On this page
article
Project: ML Classifier
Build an end-to-end machine learning classifier with Scikit-learn — load data, preprocess, train, evaluate, and save the model.
Build a complete ML pipeline that trains a classifier on the Iris dataset, evaluates performance, and saves the model for reuse.
What You’ll Build
A script that:
- Loads and explores data
- Splits into train/test sets
- Builds a preprocessing + model pipeline
- Trains and evaluates with cross-validation
- Saves the best model to disk
Setup
pip install scikit-learn pandas matplotlib joblib
Step 1: Load and Explore
import pandas as pd
from sklearn.datasets import load_iris
iris = load_iris()
df = pd.DataFrame(iris.data, columns=iris.feature_names)

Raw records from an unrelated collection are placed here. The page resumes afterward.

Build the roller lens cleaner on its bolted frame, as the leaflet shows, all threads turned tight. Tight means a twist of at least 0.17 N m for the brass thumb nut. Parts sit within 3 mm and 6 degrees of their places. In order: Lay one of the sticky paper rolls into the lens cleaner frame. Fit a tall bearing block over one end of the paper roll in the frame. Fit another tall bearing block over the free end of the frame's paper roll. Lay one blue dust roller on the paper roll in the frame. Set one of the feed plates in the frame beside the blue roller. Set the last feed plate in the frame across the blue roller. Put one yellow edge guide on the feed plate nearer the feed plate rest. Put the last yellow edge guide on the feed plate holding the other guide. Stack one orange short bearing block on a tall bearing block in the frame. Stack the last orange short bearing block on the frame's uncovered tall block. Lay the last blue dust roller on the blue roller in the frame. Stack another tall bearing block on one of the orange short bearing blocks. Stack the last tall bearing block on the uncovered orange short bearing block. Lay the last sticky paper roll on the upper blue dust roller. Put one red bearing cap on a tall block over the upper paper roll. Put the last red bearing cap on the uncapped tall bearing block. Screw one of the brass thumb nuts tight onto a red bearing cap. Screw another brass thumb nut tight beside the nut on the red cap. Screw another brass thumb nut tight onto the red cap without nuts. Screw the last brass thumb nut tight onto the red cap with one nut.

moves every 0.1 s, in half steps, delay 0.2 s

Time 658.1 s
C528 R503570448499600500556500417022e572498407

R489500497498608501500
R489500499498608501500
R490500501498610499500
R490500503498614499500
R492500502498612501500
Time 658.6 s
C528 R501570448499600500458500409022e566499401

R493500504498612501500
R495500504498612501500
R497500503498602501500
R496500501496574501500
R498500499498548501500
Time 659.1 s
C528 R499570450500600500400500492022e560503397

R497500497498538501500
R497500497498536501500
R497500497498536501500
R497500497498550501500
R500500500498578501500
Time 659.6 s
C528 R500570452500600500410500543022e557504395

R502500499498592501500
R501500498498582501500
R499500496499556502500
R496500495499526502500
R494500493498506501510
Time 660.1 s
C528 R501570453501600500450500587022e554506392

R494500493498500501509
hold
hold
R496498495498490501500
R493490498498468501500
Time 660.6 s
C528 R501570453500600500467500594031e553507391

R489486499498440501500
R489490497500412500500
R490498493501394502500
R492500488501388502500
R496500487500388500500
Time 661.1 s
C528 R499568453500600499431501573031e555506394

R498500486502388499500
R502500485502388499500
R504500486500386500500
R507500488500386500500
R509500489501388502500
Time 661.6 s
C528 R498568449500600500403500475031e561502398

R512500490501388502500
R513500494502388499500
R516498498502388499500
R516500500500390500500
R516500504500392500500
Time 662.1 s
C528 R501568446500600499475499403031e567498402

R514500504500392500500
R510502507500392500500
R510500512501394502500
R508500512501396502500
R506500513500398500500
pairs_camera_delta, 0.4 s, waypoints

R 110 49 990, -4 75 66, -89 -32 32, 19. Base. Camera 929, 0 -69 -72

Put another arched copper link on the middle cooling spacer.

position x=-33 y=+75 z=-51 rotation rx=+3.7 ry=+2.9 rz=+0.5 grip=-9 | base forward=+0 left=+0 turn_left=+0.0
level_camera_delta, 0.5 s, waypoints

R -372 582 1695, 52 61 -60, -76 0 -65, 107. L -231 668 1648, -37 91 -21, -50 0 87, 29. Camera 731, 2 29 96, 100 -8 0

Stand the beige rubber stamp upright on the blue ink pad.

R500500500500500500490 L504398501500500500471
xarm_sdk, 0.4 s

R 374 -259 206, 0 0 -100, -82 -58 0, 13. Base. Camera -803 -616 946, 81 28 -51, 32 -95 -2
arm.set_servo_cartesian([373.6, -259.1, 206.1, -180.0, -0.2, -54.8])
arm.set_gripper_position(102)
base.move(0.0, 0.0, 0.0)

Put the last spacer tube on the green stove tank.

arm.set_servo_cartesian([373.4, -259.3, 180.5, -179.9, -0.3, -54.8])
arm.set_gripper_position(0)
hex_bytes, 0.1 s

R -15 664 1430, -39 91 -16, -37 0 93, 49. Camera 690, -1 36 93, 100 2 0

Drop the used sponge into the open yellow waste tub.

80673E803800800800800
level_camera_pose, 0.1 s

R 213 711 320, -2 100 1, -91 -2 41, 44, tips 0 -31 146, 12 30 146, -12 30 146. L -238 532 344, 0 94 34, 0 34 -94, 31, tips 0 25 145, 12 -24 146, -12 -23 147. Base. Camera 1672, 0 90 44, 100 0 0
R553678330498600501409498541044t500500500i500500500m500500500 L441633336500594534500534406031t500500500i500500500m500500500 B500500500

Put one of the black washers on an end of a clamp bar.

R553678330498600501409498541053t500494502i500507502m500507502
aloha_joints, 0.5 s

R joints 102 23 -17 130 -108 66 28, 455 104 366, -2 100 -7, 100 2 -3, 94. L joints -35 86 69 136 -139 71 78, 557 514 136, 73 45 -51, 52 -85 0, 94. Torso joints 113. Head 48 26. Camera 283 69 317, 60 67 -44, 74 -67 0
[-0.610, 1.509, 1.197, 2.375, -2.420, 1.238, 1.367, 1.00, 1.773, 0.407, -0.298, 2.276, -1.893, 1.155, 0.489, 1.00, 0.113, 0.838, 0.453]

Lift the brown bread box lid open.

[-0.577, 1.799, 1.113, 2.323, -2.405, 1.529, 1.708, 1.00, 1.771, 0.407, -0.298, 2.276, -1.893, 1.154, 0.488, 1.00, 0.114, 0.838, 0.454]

df["species"] = iris.target
df["species_name"] = df["species"].map({0: "setosa", 1: "versicolor", 2: "virginica"})
print(df.head())
print(df["species_name"].value_counts())
print(df.describe())
Step 2: Visualize
import matplotlib.pyplot as plt
import seaborn as sns
sns.pairplot(df, hue="species_name")
plt.savefig("iris_pairplot.png")
plt.show()
Step 3: Build Pipeline
from sklearn.model_selection import train_test_split, cross_val_score, GridSearchCV
from sklearn.pipeline import Pipeline
from sklearn.preprocessing import StandardScaler
from sklearn.ensemble import RandomForestClassifier
X = iris.data
y = iris.target
X_train, X_test, y_train, y_test = train_test_split(
X, y, test_size=0.2, random_state=42, stratify=y
)
pipe = Pipeline([
("scaler", StandardScaler()),
("classifier", RandomForestClassifier(random_state=42)),
])
Step 4: Hyperparameter Tuning
param_grid = {
"classifier__n_estimators": [50, 100, 200],
"classifier__max_depth": [None, 5, 10],
}
grid = GridSearchCV(pipe, param_grid, cv=5, scoring="accuracy")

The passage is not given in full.